Using the Scholarcy Browser Extension
Our browser extension for Chrome, Edge and Firefox processes the contents of the current page in your web browser, if it is publicly accessible and not behind a login/paywall. The contents of the current page will be processed on our server, and the extracted information is returned to you. All content is deleted from our server within 30 minutes. When you click on the Scholarcy extension and choose ‘Options’, you can modify the way Scholarcy processes your content.
We use Google Analytics to gather anonymised statistics on the features that are being used (or not being used), to help us prioritise improvements to the service. None of this data is shared and we do not use this data for marketing or advertising purposes. Please read our Privacy and Cookies Policies, and also our FAQ for more information on how your data is processed.

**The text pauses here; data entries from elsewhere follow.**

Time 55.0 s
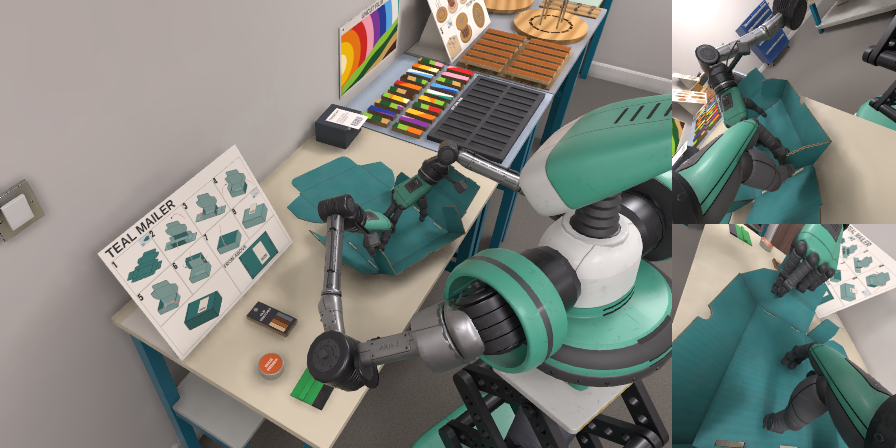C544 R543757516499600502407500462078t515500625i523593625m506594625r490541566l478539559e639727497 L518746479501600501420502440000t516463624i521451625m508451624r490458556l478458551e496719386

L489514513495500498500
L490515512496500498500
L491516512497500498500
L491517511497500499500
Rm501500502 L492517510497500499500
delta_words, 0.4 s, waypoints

We’ve recently simplified the options to make the extension easier to configure. By default, all options apart from Rewrite in 3rd person, Extract tables, Extract figures are enabled.

Summarisation settings
This sets the length of the Scholarcy summary section of the flashcard. You can choose to have a summary with a fixed word limit set by the words option, or as a fraction of the original document set by the % option. If set, the % will override any value for the fixed word count. However, when the Structured summary and Section snippets options are checked (default – see below), setting a target summary length will have less of an effect, depending on the structure and length of the original article.
Summary engine
This can be set to articles, which gives a good result for a broad range of documents, or books/chapters, which tends to work better for book chapters and longer texts.
Rewrite in 3rd person
This rewrites the Scholarcy summary section into a neutral third person (for example ‘The authors’ results suggest …’) to make it easier to quote from and reference sections of the paper.
Structured summary
When checked, the AI will aim to structure the summary according to the structured of the source document, for example Introduction, Objectives, Methods, Results, Conclusion.
Section snippets
When checked, snippets from each section will be shown in the flashcard, and the AI will sample from these snippets when Structured summary is also enabled. When unchecked, the full content of each section will be shown and used as the input to the summary engine.
Highlighting
Auto highlighting
Facts (blue) and claims (beige) within the article are automatically highlighted for you, but you can uncheck this here to turn this feature off.
Wikipedia links
We automatically link key terms throughout the text to their Wikipedia articles, but if this is getting in the way, you can switch this off here.
Figures and tables
Extract tables
This identifies tabular data and their captions, showing the captions in a Tables section along with a download button to save the tables to an Excel file on your computer.
Extract figures
This extracts figures and their captions into a Figures section. You can then click on each figure to show a larger version in a new browser tab. Each Figure will be linked to callouts in the text. Figure extraction is very CPU intensive and, for large documents with high-resolution images, may not always be successful, so it is disabled by default.